Another great way to stay motivated is to always set new goals. Seeing progress will help keep you focused.
Free Weights vs Machines, what are the pros and cons and which do you prefer?
There are certainly benefits to both, but the clear winner is free weights. Free weights are great because of the sheer variety of moves you can do with them. Plus, the movement with free weights is natural, not in a fixed pattern like a machine would be. Another benefit of free weights is that you will be using core muscles to stabilize your body while performing the exercise, which will burn extra calories and improve your core strength. I feel that free weights should take up a majority of your weight training sessions. Machines have their benefits as well, but they are more specialized. Machines are great when you are trying to overcome an injury, because the motion is on a fixed path. They are also useful when performing drop sets or supersets because you can change weights with the change of a pin. They are also beneficial to use towards the end of your workout or when you are going to failure on an exercise- if you can’t complete the final rep you are less likely to be inured. A final benefit of machines is that there is constant tension in your muscles throughout the entire range of motion. With a cable curl, for example, at the top of the movement you will still have tension in your biceps, but you won’t with a dumbbell curl. It is important to utilize the specialty benefits that machines provide, but make sure your workouts are built around primarily free weight exercises.

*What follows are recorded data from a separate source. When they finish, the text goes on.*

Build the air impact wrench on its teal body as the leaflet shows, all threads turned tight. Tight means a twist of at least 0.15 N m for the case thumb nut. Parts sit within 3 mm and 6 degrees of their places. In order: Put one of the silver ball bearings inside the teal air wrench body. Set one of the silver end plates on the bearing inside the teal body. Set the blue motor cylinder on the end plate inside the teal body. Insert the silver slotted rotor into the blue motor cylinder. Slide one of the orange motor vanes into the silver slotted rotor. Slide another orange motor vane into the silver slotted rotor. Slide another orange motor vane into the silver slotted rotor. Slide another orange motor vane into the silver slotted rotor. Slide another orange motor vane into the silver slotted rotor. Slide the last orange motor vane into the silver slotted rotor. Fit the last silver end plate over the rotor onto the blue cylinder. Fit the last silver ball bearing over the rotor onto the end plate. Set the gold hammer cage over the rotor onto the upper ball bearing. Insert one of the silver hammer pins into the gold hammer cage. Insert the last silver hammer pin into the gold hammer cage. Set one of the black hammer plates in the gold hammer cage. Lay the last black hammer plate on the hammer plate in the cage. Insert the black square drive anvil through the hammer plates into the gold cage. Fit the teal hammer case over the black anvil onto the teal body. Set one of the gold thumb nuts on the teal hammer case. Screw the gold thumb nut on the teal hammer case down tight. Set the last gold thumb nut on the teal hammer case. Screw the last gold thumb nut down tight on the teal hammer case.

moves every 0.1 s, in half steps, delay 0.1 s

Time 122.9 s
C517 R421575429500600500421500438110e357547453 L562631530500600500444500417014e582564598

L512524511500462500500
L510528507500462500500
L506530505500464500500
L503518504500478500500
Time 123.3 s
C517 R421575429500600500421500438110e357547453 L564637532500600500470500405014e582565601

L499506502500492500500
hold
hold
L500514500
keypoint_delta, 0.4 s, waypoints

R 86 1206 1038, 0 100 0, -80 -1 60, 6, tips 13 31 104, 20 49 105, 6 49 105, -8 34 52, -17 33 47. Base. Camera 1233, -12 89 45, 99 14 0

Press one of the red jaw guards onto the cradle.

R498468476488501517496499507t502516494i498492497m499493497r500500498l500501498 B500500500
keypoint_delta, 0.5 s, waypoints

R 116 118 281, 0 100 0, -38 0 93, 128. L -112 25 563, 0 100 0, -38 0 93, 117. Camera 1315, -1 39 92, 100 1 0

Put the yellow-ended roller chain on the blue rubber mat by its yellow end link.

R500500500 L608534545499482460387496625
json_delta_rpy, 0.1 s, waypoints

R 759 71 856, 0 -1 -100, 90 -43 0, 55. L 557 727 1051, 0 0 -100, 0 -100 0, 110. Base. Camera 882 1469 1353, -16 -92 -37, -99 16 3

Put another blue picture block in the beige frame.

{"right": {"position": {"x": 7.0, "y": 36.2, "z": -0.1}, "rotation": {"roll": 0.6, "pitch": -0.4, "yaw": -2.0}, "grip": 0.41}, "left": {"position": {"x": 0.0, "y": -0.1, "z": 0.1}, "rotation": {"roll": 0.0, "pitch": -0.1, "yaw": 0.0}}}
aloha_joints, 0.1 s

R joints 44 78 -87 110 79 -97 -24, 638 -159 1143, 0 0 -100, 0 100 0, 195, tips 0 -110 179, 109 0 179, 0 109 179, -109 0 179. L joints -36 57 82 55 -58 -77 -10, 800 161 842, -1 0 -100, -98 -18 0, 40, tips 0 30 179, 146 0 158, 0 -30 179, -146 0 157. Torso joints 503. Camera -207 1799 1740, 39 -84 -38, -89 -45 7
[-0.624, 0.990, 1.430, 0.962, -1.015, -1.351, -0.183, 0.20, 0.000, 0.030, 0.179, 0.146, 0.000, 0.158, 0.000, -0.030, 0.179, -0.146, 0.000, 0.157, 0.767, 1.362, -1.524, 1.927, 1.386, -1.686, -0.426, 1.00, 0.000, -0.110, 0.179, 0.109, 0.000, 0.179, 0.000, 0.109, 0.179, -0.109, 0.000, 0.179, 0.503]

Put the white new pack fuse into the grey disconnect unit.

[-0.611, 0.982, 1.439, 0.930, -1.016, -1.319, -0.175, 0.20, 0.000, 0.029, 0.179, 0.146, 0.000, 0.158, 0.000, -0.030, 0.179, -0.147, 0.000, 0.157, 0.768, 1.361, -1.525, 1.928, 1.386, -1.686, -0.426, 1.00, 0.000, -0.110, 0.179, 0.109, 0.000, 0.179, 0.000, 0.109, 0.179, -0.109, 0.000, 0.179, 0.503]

Who is your favourite bodybuilder, strongman or powerlifter?
Arnold Schwarzenegger is hands down my favorite bodybuilder. He is the greatest of all time in my opinion, and he has done so much for the sport. Arnold was a big inspiration for me when I first started and still is.
If you could give someone any advice, what would it be?
The best advice I can give to someone is to be patient. Everyone wants results immediately, and when they don’t look like a fitness model overnight many give up. Understand that results take time, consistency, and countless hours of hard work so enjoy the process and don’t get discouraged.